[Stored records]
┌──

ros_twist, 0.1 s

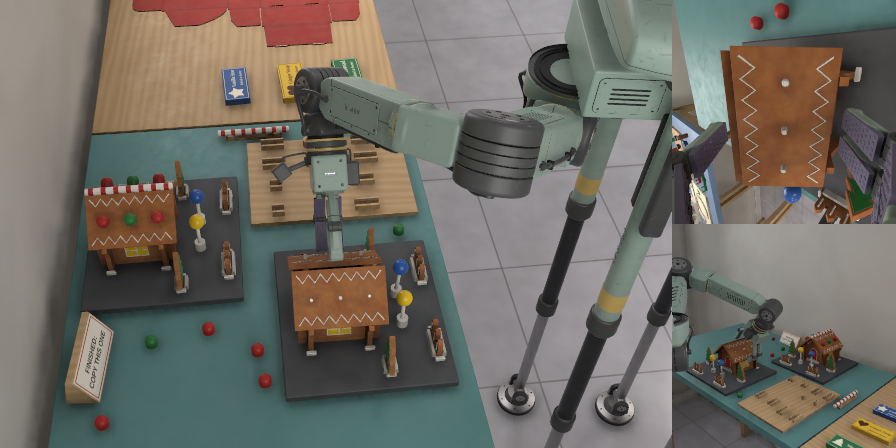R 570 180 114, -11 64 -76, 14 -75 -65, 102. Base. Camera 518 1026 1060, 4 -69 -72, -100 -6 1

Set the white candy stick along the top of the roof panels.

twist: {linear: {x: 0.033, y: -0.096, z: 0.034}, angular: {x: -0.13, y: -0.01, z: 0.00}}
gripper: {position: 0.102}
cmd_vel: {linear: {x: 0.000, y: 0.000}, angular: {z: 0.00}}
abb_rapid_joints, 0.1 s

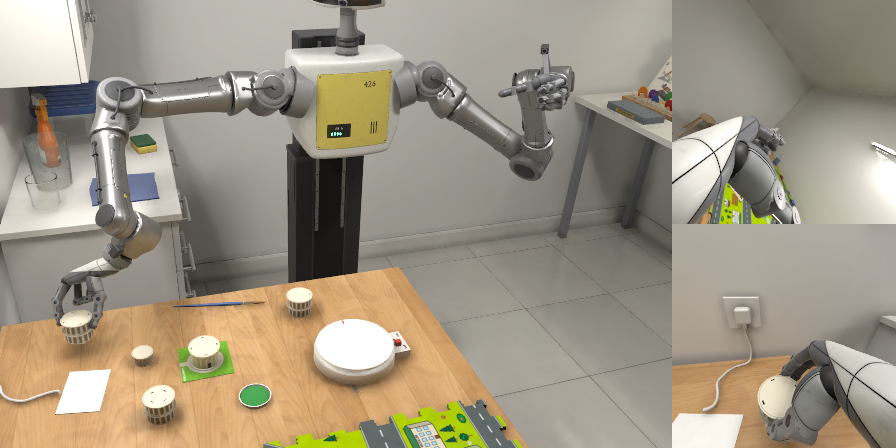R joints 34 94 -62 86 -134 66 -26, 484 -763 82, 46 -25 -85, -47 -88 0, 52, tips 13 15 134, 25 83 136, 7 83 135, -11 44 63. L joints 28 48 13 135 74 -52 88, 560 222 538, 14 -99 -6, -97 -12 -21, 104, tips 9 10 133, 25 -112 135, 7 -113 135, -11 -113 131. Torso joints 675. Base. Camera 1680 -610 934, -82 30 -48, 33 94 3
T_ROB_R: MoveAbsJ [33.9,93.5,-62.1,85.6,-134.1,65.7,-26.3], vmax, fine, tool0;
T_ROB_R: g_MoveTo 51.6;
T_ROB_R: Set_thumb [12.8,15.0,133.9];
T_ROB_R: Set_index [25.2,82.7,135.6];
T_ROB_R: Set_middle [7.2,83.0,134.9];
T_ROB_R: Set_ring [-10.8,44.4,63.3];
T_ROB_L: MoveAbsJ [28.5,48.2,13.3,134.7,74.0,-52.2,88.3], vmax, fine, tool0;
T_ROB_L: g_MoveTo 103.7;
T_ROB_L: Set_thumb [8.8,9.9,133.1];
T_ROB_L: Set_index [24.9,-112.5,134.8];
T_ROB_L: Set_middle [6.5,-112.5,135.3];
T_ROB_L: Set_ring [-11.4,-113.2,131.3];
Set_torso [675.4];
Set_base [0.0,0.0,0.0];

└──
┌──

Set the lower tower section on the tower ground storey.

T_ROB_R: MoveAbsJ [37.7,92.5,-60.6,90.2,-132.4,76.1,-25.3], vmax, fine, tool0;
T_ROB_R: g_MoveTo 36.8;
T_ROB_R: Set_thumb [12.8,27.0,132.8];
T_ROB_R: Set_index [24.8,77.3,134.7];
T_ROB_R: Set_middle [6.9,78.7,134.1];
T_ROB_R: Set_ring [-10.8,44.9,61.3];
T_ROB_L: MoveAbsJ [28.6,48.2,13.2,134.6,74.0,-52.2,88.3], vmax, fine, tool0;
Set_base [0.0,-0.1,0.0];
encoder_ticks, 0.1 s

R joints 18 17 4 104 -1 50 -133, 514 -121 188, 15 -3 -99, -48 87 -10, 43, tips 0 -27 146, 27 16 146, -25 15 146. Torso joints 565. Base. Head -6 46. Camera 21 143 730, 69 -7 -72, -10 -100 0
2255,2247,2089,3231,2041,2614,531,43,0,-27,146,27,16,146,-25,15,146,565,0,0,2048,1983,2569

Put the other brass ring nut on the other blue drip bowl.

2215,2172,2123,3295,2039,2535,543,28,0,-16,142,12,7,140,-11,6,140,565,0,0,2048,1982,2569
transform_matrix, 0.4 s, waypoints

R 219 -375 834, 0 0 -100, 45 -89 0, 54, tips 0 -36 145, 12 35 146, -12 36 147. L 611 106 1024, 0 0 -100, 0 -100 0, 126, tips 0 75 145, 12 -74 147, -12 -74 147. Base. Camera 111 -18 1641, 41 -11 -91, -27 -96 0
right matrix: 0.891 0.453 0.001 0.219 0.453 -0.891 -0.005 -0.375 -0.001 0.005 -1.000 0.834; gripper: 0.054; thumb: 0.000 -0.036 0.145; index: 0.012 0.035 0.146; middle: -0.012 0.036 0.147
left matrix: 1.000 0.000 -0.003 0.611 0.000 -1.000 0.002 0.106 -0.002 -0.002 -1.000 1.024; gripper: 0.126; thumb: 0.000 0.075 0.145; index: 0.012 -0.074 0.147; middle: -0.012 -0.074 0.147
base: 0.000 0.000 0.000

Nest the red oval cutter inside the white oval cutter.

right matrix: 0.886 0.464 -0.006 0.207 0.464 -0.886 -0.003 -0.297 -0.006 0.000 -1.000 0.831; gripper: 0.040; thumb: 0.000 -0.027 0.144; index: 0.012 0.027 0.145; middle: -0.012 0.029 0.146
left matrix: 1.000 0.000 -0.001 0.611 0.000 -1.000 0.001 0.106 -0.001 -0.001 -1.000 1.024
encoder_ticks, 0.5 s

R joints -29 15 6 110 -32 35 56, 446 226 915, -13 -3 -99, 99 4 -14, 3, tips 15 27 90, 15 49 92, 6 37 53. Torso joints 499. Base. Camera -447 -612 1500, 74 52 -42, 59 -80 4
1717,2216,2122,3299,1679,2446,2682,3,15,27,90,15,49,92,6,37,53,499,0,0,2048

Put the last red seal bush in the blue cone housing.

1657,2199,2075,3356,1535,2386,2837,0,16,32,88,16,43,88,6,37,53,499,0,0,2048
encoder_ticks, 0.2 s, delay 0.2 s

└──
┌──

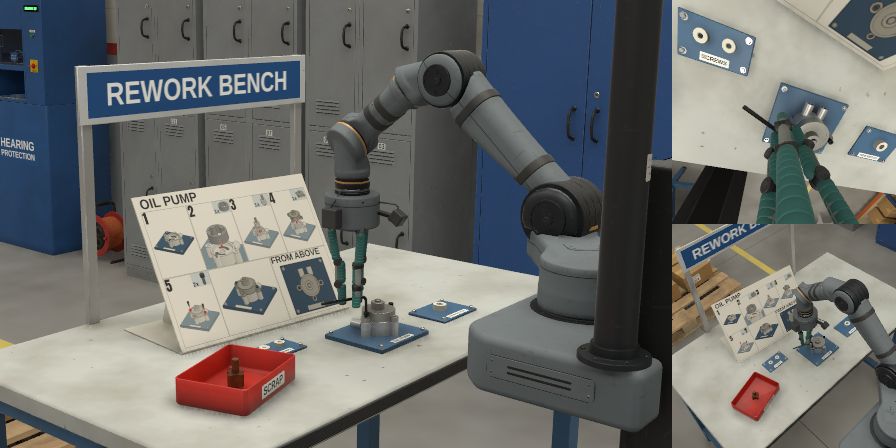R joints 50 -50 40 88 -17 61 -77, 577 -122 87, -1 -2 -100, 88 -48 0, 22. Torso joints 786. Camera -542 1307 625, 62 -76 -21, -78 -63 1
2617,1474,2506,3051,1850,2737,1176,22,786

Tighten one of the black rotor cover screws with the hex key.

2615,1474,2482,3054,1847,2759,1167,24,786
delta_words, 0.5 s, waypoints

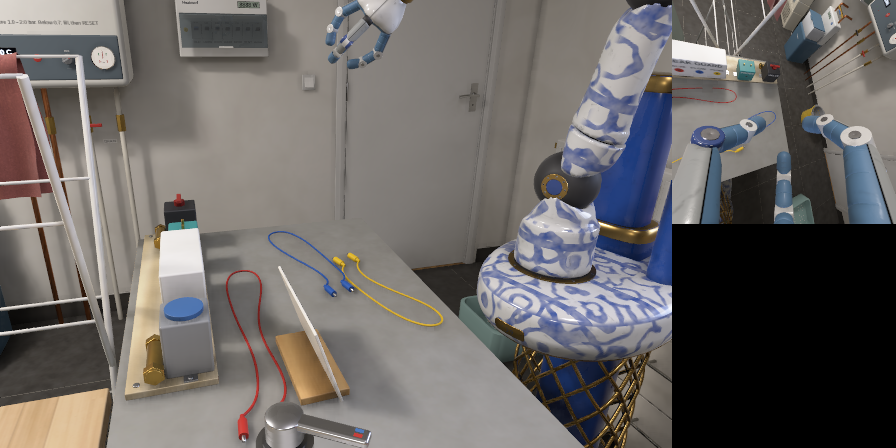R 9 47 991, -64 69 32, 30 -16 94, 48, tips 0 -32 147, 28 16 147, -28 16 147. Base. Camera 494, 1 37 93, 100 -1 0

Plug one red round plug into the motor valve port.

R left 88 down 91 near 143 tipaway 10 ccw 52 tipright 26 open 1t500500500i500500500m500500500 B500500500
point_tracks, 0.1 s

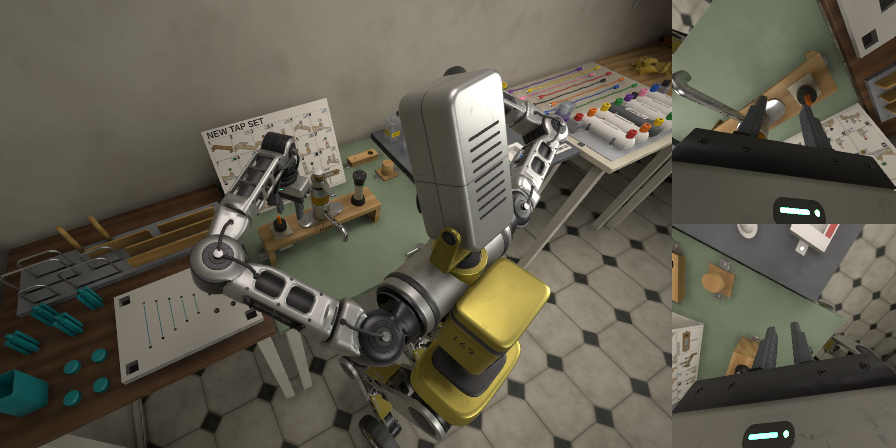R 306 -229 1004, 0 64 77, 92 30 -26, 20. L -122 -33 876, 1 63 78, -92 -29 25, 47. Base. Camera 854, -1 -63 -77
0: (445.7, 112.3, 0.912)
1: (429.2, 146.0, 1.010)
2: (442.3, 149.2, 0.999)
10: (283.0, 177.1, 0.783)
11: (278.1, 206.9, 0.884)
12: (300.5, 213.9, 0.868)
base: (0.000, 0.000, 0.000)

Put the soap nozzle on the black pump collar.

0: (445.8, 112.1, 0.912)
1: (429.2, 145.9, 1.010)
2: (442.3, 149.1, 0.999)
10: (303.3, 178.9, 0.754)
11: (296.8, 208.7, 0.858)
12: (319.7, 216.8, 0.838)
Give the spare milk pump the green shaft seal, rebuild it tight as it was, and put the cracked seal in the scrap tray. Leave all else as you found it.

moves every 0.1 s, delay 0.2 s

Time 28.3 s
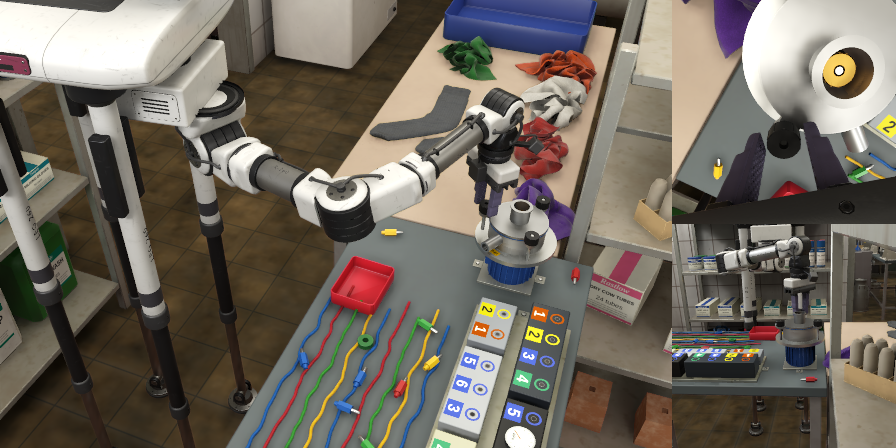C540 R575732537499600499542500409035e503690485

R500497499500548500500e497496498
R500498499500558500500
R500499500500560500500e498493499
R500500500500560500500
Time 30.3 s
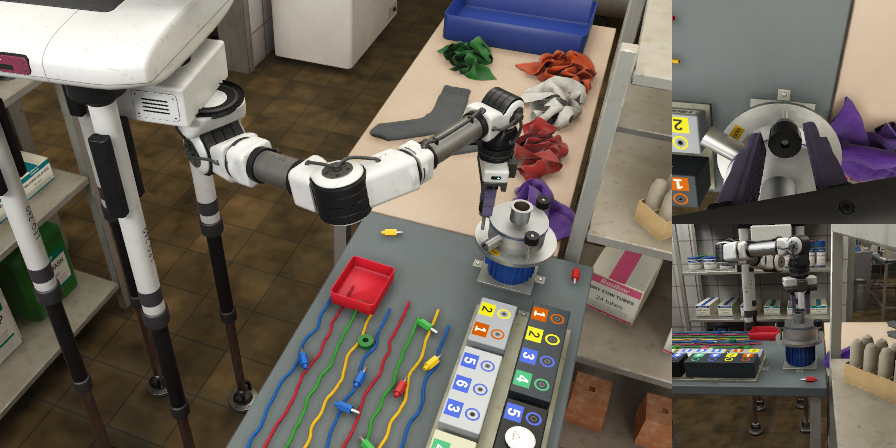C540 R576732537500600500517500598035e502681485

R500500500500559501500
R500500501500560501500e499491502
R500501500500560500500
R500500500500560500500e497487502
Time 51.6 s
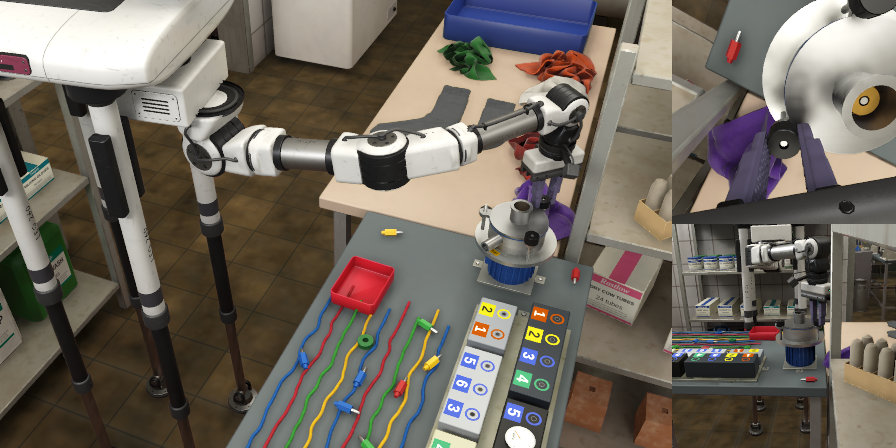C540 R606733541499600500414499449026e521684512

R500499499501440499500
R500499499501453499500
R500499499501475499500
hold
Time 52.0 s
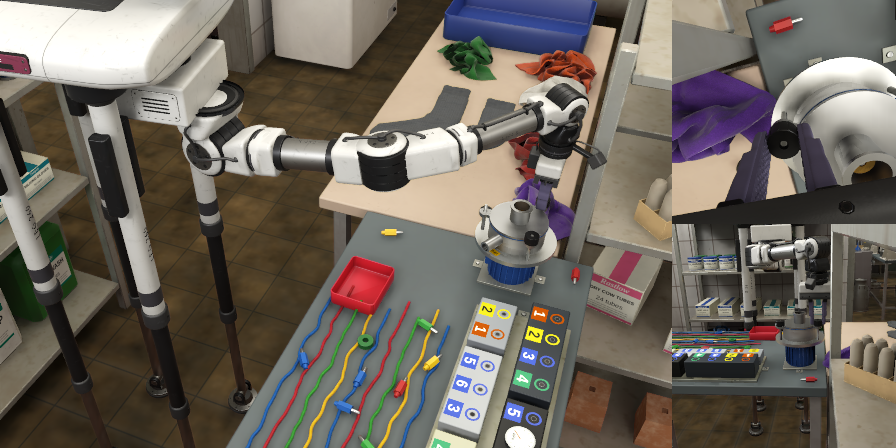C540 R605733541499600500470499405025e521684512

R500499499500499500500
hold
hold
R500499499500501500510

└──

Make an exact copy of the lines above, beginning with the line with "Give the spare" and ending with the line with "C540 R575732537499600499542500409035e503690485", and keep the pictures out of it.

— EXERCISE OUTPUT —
Give the spare milk pump the green shaft seal, rebuild it tight as it was, and put the cracked seal in the scrap tray. Leave all else as you found it.

moves every 0.1 s, delay 0.2 s

Time 28.3 s
C540 R575732537499600499542500409035e503690485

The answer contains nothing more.